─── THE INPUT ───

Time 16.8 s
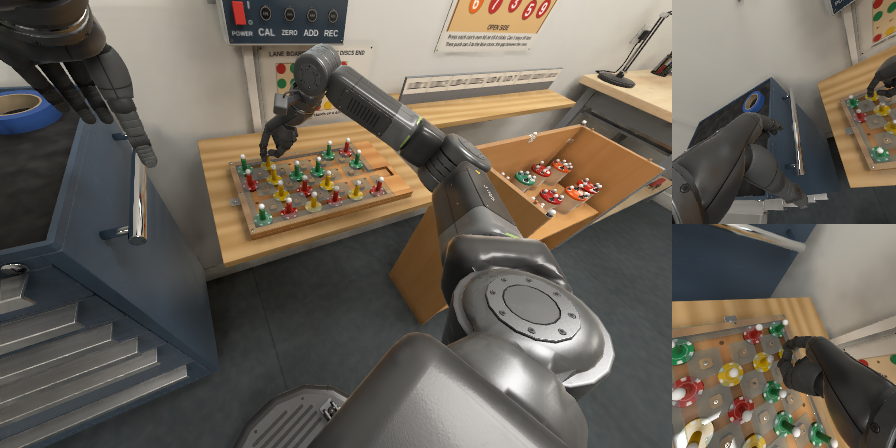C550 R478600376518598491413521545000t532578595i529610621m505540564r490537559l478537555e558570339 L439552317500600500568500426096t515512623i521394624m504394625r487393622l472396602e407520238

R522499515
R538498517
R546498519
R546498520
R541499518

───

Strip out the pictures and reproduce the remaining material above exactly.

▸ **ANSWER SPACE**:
Time 16.8 s
C550 R478600376518598491413521545000t532578595i529610621m505540564r490537559l478537555e558570339 L439552317500600500568500426096t515512623i521394624m504394625r487393622l472396602e407520238

R522499515
R538498517
R546498519
R546498520
R541499518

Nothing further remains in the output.